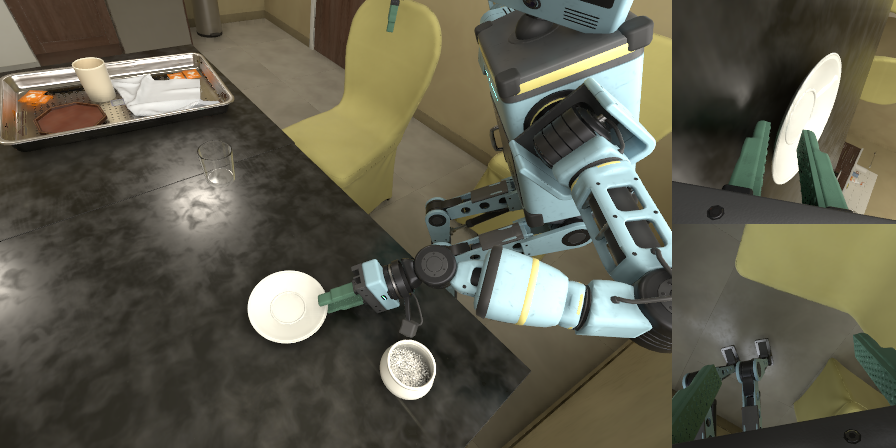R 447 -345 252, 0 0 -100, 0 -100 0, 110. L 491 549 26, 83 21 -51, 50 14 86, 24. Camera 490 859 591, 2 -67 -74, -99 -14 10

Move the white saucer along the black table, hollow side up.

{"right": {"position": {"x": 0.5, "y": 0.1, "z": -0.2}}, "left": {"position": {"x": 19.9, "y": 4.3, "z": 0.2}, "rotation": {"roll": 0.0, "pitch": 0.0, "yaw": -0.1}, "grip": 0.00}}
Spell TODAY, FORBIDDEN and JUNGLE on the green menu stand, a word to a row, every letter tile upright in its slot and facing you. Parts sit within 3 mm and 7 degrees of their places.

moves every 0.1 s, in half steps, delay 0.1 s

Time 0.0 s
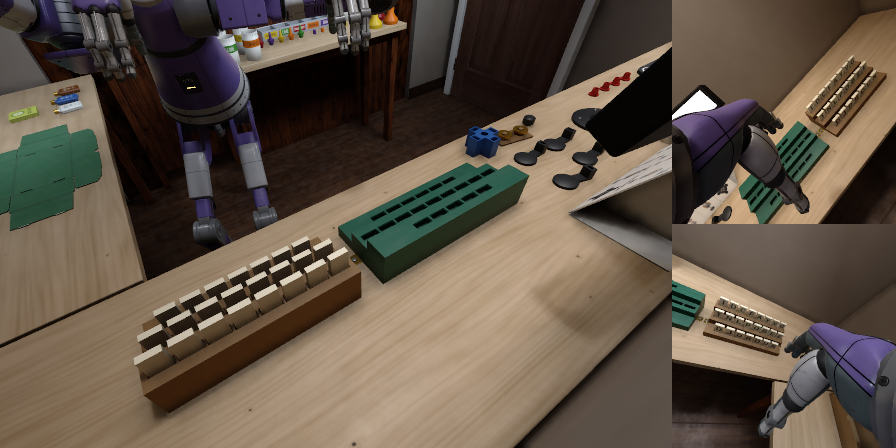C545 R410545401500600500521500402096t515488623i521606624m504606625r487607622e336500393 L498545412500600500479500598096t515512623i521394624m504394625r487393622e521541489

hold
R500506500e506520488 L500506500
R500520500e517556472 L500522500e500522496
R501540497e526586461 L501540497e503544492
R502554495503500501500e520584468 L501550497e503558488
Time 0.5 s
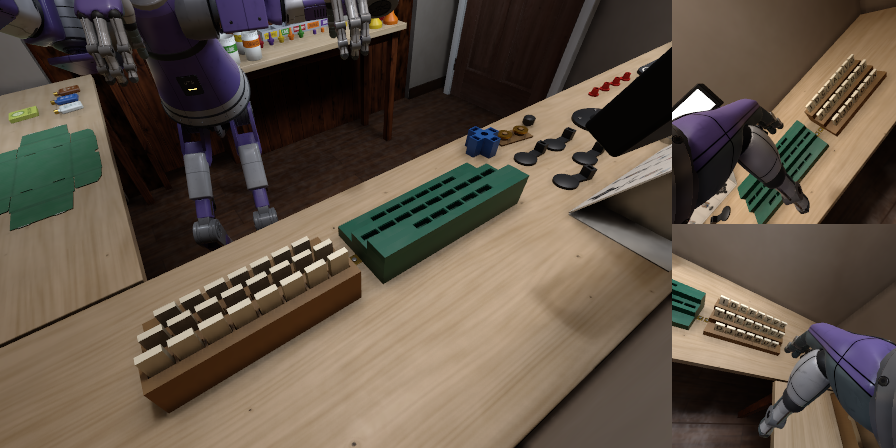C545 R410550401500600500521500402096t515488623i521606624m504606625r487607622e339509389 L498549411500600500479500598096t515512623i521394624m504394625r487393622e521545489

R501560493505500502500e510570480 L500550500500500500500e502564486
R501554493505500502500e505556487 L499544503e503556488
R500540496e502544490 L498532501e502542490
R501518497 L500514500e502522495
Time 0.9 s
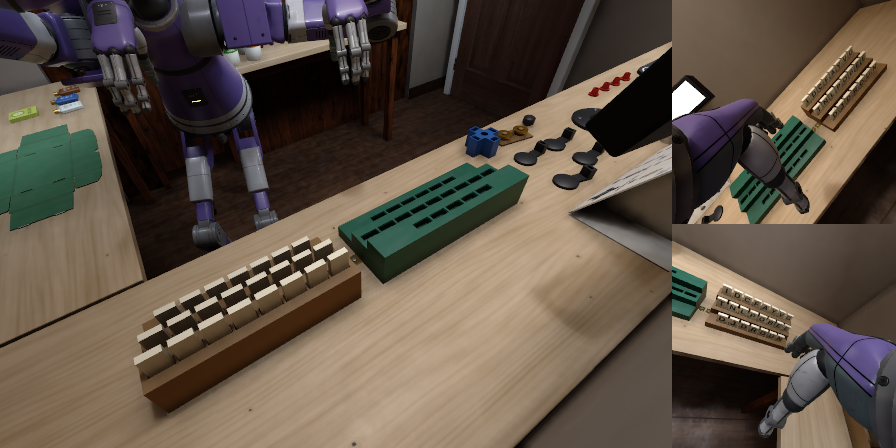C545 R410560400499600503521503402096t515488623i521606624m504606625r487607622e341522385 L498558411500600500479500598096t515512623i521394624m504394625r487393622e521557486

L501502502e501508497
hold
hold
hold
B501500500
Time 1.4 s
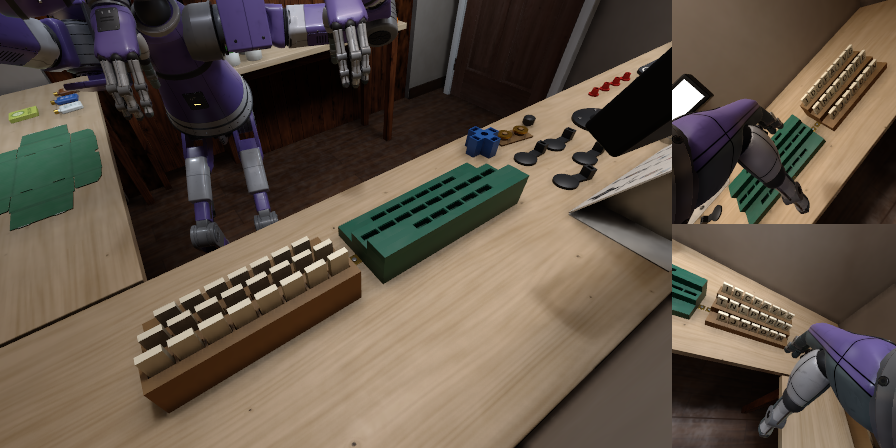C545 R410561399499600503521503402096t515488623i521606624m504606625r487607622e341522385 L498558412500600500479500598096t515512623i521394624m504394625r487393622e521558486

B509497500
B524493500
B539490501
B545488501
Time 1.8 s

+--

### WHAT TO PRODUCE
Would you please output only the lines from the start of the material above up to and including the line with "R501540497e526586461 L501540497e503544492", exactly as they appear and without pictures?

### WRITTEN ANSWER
R 447 -345 252, 0 0 -100, 0 -100 0, 110. L 491 549 26, 83 21 -51, 50 14 86, 24. Camera 490 859 591, 2 -67 -74, -99 -14 10

Move the white saucer along the black table, hollow side up.

{"right": {"position": {"x": 0.5, "y": 0.1, "z": -0.2}}, "left": {"position": {"x": 19.9, "y": 4.3, "z": 0.2}, "rotation": {"roll": 0.0, "pitch": 0.0, "yaw": -0.1}, "grip": 0.00}}
Spell TODAY, FORBIDDEN and JUNGLE on the green menu stand, a word to a row, every letter tile upright in its slot and facing you. Parts sit within 3 mm and 7 degrees of their places.

moves every 0.1 s, in half steps, delay 0.1 s

Time 0.0 s
C545 R410545401500600500521500402096t515488623i521606624m504606625r487607622e336500393 L498545412500600500479500598096t515512623i521394624m504394625r487393622e521541489

hold
R500506500e506520488 L500506500
R500520500e517556472 L500522500e500522496
R501540497e526586461 L501540497e503544492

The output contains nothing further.